Мама показала роман Хобарту, которому он тоже очень понравился, и тогда мне впервые пришло в голову, что глупо, наверно, стыдиться странностей, если ты в них по-настоящему хорош. Или не хорош, но они приносят тебе радость. Само собой, я продолжала распространять постеры. Делая это в первый раз после аварии, я сложила один из них в маленькую птичку и дошла по утреннему зною до почтового ящика бабушки Зеки. Захлопнув крышку ящика, я заглянула в окно дома и увидела, как она в полном одиночестве сидит на диване и смотрит телевизор. Я ушла оттуда раньше, чем она меня заметила, но надеялась, что она обнаружит постер, позвонит матери Зеки и та вместе с сыном вернется в Коулфилд. Однако ничего не произошло, по крайней мере такого, что могло хоть что-то для меня изменить. Может, я напугала старушку до потери сознания, не знаю. До меня никакой информации не дошло.
Иногда, когда я оставалась дома одна, я шла в гараж и печатала копии с оригинала. Я была единственной его обладательницей. Он стал моим, и только моим, и это было наименьшим наказанием для Зеки за то, что я из-за него чуть не умерла. У меня был настоящий постер, первый экземпляр, вместе со всей скрытой в нем силой. Наша кровь, звезды на небе. За один раз я делала по пять копий, ровно столько, чтобы ощущать его по-прежнему своим. Когда начались занятия в школе, рука моя была в гипсе, однако расписаться на нем я никого не просила. Впрочем, никто и не предлагал. Не было такого, чтобы я целый день отказывала длинной очереди из доброжелателей, вооруженных маркерами и мечтающих оставить на мне какой-нибудь след. В некоторой степени гипс сделал меня еще более незаметной, поскольку люди видели прежде всего гипс и обходили меня стороной, и даже толком не знали, кому принадлежит рука в этом гипсе. Я просовывала постеры в сложенном виде в щели первых попавшихся школьных шкафчиков. Некоторых ребят, надевших в школу купленные в «Экшн Графикс» футболки с пиратскими копиями моего постера, заставили вернуться домой и переодеться, и несколько первых школьных недель они ходили героями.
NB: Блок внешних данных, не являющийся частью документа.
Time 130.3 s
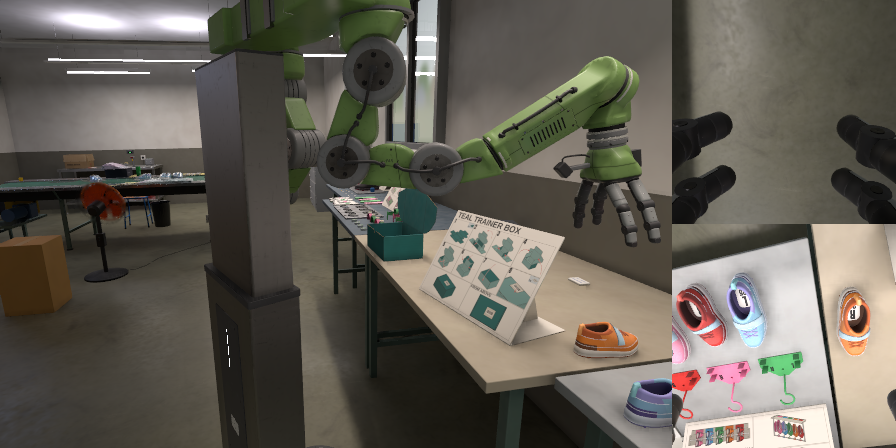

Одна девочка, Дженни Гаджер, на которую я, честно говоря, раньше не обращала внимания, пришла в школу в футболке с постером целых три раза, и за это ее на неделю отстранили от занятий.
Когда она вернулась, я стала подсаживаться к ней в обеденную перемену, и иногда мы болтали про постер. Бóльшую часть лета Дженни провела в летнем лагере, и мне нравилось излагать ей свою версию произошедшего, притворяясь, что я была всего лишь свидетельницей паники, сторонним наблюдателем. В моем случае было совершенно правильно, владея всей информацией, рассказывать не все. И возможно, мы стали бы подругами, настоящими подругами, но незадолго до рождественских каникул Дженни забеременела, и родители отослали ее в Атланту к тете. Я начала пропускать обеды и вместо столовой сидела в библиотеке, работая над заявлениями в колледжи, планируя свое будущее. Воображала себе будущее, и это был мой план.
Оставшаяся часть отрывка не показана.